Fighting Economical Crime

Solution for Anti-Money Laundering

 

 

Problem

 

The Legislator obliges financial institutions to trace transactions and detect suspicious ones and  report them to the Chief Inspector of Financial Information (CIFI).

 

Normal methods applied in systems today are based on traditional SQL queries that operate within limits of earlier defined rules or parameters. They are not able to adjust to changeable patterns or schemes of "money laundering" without considerable changse to the program or support from an expert in this field.

  

Banks are processing million of transactions and have thousands or millions of customers. Systems that are based on pre-defined rules do not allow them to be flexible in chasing ever changing ways of "money laundering" and creativity in economical crime.

 

 

Solution

 

Saragosta offers FinDet as the solution to detect suspicious transaction to extend the portfolio of existing methods with a technology based on data mining and artificial intelligence.

 

We apply data mining processes to detect and analyze huge quantities of data that is divided into a couple of steps.

 

First, data is integrated in order to form one format.

 

The second step is visualization, conjunction, and interpretation of obvious and hidden connections, complicated relations, and patterns of activities included in data.

 

The last step is getting results that need to be acceptable and understandable for the final user. 
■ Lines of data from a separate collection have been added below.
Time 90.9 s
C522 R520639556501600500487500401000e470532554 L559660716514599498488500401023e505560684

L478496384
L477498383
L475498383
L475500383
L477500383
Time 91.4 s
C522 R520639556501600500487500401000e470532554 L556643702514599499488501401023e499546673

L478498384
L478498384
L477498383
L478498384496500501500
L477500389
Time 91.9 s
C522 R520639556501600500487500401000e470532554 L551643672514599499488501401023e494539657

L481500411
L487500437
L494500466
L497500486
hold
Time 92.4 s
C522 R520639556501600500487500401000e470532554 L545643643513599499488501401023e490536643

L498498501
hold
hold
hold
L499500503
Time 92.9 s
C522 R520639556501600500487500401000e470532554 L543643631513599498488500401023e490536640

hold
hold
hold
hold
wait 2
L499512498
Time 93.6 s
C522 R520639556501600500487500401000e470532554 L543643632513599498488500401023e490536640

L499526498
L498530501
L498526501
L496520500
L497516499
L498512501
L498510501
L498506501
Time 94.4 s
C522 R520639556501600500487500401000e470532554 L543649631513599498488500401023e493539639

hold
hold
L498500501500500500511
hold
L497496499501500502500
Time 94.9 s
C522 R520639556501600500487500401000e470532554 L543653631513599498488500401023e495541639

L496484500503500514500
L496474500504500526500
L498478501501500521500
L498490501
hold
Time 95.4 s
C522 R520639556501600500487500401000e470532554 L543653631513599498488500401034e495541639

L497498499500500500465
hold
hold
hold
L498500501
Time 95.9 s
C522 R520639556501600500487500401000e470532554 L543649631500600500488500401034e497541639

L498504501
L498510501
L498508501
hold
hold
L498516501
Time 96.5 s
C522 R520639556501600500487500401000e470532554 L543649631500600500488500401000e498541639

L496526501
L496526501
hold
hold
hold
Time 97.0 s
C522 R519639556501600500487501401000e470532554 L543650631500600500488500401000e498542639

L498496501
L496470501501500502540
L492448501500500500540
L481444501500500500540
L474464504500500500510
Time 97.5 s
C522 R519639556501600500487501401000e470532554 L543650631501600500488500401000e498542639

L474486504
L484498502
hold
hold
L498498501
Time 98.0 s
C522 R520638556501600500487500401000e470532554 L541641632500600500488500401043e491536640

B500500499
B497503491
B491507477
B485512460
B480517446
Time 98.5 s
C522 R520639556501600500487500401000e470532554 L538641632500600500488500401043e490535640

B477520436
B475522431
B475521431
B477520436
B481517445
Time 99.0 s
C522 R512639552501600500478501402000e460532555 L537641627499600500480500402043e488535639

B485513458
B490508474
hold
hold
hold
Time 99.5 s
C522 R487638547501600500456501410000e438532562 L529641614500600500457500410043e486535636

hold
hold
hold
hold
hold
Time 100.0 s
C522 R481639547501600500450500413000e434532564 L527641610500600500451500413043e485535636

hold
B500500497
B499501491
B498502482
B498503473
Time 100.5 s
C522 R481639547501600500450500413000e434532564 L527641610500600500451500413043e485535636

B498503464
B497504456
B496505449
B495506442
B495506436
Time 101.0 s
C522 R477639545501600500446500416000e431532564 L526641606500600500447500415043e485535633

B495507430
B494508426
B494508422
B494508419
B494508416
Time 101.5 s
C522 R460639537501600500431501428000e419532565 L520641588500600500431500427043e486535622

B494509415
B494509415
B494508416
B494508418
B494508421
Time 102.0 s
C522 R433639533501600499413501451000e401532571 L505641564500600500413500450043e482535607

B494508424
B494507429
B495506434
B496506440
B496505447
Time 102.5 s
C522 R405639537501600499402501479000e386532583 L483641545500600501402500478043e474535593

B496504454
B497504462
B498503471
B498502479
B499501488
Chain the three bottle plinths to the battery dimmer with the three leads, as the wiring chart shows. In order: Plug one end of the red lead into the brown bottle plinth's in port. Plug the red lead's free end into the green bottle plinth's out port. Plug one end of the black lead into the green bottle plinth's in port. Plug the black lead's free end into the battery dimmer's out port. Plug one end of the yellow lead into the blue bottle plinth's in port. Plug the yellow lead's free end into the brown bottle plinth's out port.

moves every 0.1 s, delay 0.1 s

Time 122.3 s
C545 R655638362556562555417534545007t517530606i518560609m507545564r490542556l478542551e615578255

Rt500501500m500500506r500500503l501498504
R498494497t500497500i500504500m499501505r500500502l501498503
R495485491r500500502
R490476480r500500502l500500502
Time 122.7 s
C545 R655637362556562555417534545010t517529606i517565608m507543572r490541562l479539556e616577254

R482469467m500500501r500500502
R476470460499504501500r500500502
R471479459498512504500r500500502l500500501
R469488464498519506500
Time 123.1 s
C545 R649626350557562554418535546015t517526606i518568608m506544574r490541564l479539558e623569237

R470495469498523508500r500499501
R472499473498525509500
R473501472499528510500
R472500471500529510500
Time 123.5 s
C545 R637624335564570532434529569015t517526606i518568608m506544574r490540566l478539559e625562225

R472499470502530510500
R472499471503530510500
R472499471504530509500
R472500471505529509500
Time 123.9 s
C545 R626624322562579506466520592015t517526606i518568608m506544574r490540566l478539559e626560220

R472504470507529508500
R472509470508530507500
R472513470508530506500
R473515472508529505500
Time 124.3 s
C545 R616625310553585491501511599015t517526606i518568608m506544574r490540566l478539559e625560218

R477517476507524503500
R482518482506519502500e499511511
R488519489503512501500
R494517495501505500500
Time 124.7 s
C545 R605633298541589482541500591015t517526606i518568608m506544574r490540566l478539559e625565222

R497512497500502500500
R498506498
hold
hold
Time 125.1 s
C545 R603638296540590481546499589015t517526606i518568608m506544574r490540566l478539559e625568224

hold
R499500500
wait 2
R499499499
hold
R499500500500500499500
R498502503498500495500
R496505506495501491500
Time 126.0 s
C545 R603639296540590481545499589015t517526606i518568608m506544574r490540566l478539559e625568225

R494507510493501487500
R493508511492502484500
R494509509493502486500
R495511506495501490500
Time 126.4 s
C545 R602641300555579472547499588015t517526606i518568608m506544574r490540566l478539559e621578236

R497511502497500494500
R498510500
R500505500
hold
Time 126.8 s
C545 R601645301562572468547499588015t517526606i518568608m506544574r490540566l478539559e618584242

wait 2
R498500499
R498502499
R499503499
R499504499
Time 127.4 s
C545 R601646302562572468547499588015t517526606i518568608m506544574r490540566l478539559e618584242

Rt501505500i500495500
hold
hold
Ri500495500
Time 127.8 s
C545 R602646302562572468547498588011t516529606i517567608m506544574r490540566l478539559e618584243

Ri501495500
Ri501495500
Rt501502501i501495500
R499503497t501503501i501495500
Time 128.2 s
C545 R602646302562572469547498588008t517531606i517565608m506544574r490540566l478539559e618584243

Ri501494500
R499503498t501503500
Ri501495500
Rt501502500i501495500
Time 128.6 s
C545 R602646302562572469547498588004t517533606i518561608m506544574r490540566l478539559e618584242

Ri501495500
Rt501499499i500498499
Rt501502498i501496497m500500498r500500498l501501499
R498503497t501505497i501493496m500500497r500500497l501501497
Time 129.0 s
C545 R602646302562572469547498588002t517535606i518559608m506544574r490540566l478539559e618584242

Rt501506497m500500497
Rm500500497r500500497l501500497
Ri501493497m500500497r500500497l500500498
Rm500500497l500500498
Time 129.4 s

The Data Mining Module is based on the GhostMiner application and is composed of two parts: Developer and Analyzer.

Developer is used to automatically create classification rules and to detect suspicious transactions based on models prepared in the training set of given transactions.

 

Analyzer is used as a tool to detect suspicious transactions from among all transactions delivered by the system. Results of an analysis are demonstrated in a special summary report.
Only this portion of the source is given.